International Association of Animal Therapists

Canine Hydrotherapy

Canine hydrotherapy is a relatively young industry but one that is growing rapidly. Having seen such positive results it has now become a recognised therapy for rehabilitation, musculoskeletal conditions, fitness and weight loss.

As with all therapies, hydrotherapists adhere to veterinary law and follow a strict set of quality standards and code of practice.

Dog

During treatment, hydrotherapists are to in the water with the dog, whether that be in a pool or treadmill. In addition, buoyancy jackets are harnesses are fitted to the dog for safety and to help those weaker in their action.

A pre and post treatment health check is essential to enable individual programmes to be created for each dog. The programmes will vary depending on age, breed, condition and veterinary history.

Hydrotherapy can take place in either a pool or underwater treadmill, both of which have shown to significantly increase the quality and rate of healing post operation and trauma, as well as increasing strength and muscle mass. It has also become a recognised therapy to enhance the treatment of neurological conditions and degenerative joint diseases such as arthritis, hip and elbow dysplasia.
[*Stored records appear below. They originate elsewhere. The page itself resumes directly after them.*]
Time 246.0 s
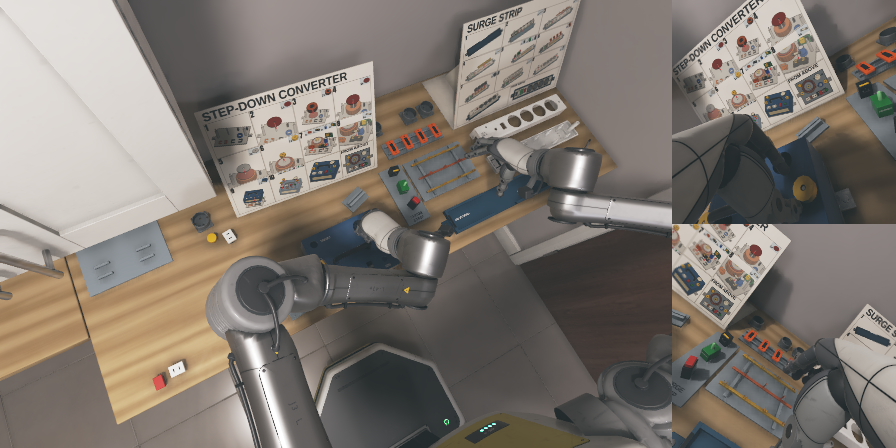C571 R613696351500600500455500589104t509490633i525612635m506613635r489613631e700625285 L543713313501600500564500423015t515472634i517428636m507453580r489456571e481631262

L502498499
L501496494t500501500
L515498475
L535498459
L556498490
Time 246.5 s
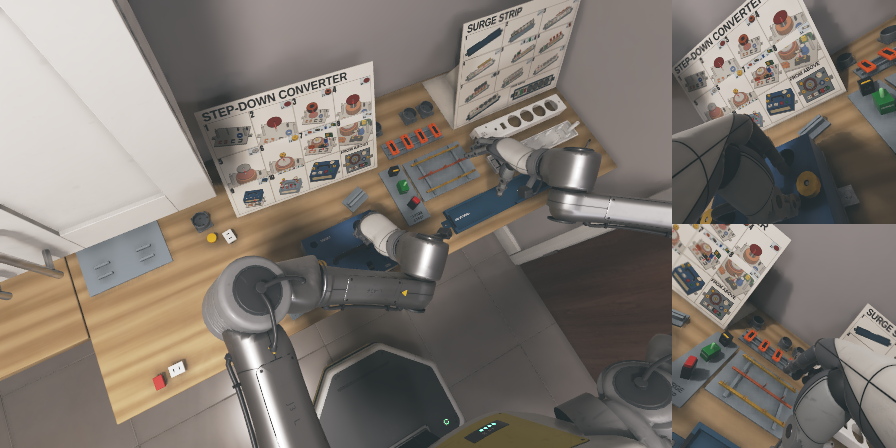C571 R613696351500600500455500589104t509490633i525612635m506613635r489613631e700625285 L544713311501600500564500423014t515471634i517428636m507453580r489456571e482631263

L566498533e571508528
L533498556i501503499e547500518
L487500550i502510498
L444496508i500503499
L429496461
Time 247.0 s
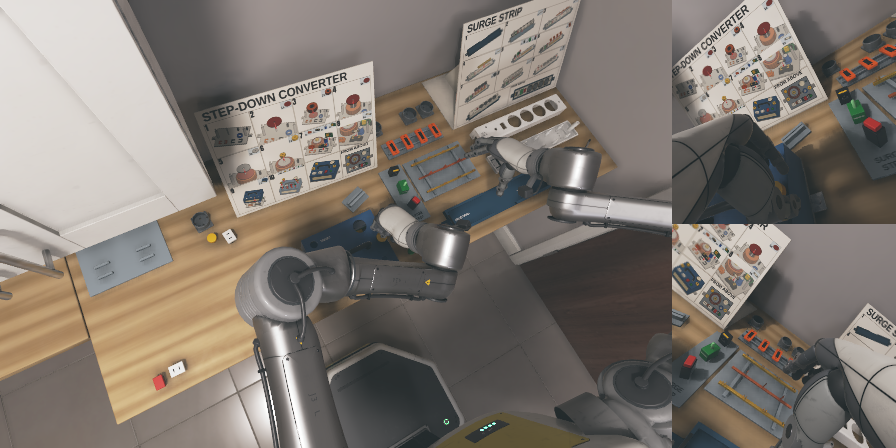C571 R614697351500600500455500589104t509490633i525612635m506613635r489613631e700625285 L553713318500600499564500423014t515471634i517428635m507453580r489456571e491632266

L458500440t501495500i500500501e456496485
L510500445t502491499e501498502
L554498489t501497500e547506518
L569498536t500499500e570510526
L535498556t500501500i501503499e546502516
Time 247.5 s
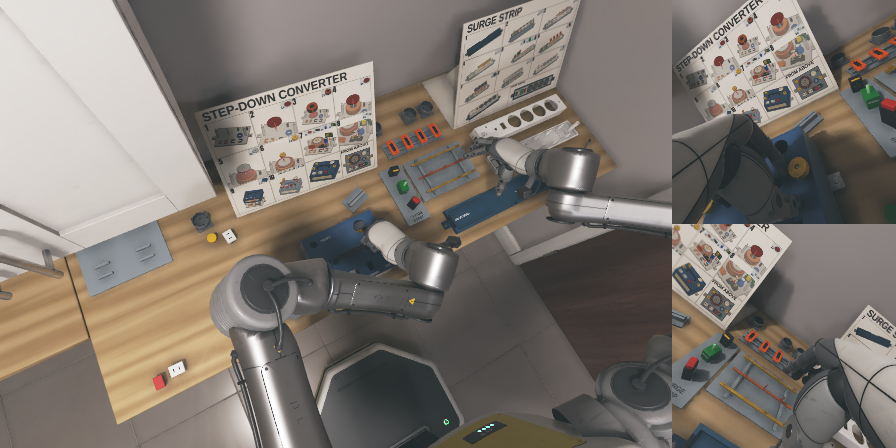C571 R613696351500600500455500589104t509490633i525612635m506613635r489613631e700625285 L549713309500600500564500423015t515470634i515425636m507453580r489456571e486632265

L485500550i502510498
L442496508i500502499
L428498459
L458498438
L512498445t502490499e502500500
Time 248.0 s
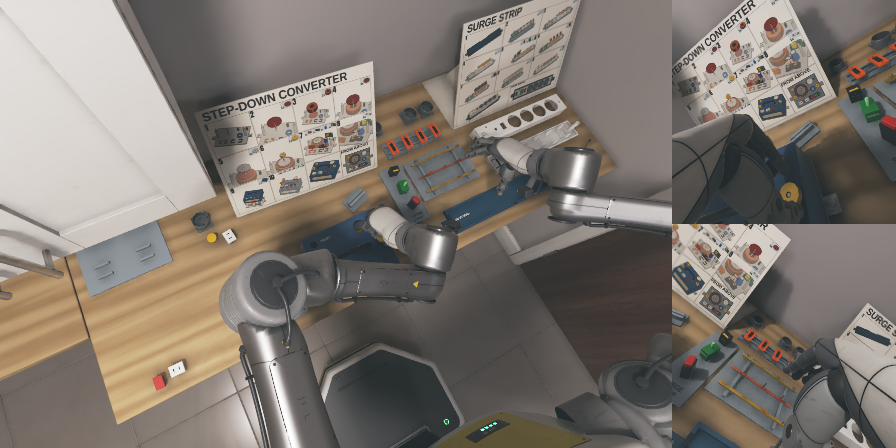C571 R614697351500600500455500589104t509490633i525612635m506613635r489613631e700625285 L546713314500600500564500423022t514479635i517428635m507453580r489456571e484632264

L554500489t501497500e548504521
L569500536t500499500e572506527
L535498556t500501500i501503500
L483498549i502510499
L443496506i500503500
It is common that hydrotherapy is combined with other therapies, such as physiotherapy, both of which complement each other and will enable the animal to feel the full benefits of each therapy.

Dog

Swimming is a none weight bearing, non-concussive, passive form of exercise which utilises the waters natural resistance to encourage movement. It encourages full range of movement in joints and promotes tissue repair without stress.

Hydrotherapy is carried out in warm water, improving circulation and easing stiff, sore joints. It is considered to have anti-inflammatory effects as well as enhancing general health and wellbeing. Many owners report significant improvements in their pets’ mental wellbeing after a session.